Kadokura had a decent pre-Giants career. He’s crossed the 100 IP mark six times in his career, and boasts a respectable 1146 K’s in 1276 career innings. He’s also given up 1296 career hits, and given up his share of home runs, so take that with a grain of salt. I’m not sure what he did differently in 2005, which was by far his best season. The last article I have on his stuff is from 2006, and it says he mainly throws a fastball, forkball and slider, and gets his fastball up to about 90 mph. Maybe I’ll dig around my Shukan Baseball collection a little more over the weekend.

Kadokura was teammates with Cubs outfielder Kosuke Fukudome for the 1999 season with Chunichi, and it’s been speculated that providing Fuku a little support over the course of the long season may have played a role in this signing. I obviously don’t know if that’s true or not, but to me this is a sound baseball move.* We’ve seen a solid trend of NPB relievers performing well in MLB, Kadokura might benefit from having a more consistent role, and the Cubs current regime seems to be able to get the most out of their pitchers. Given that this is a minor league deal, there’s very little risk involved, and if it helps Fukudome out somehow, that’s all the better.
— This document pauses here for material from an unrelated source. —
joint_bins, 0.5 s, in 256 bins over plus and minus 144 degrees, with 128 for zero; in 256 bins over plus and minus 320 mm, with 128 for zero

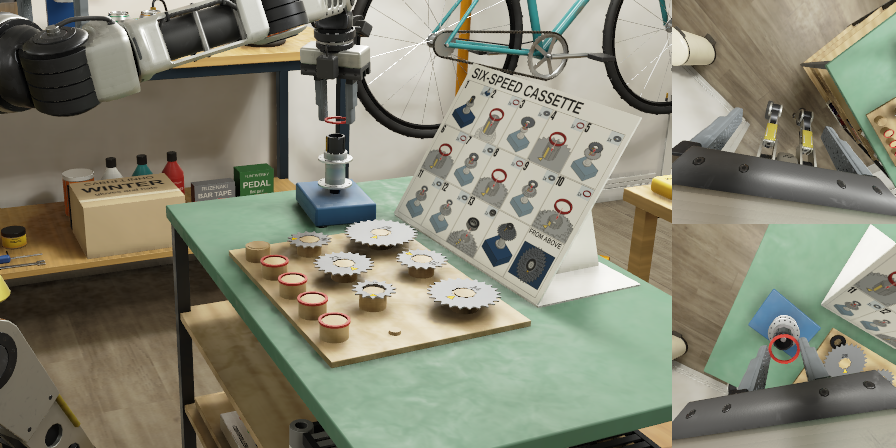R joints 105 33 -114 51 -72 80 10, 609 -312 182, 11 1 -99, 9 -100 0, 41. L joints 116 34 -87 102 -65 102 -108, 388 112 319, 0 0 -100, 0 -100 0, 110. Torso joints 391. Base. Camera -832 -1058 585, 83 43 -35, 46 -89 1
I’d like to share a video of his work here, but the only one I could find was this on of him getting nailed in the chin with a line drive off the bat of former Cub Pedro Valdes during the 2001 season, when he was a Kintetsu Buffalo teammate of former Cub Tuffy Rhodes.

*I guess I should re-iterate that Kadokura is on a minor league deal, and certainly a depth guy for the Cubs at this point. I do think we’ll see him in the bigs at some point this year, even if it’s when someone goes down with an injury.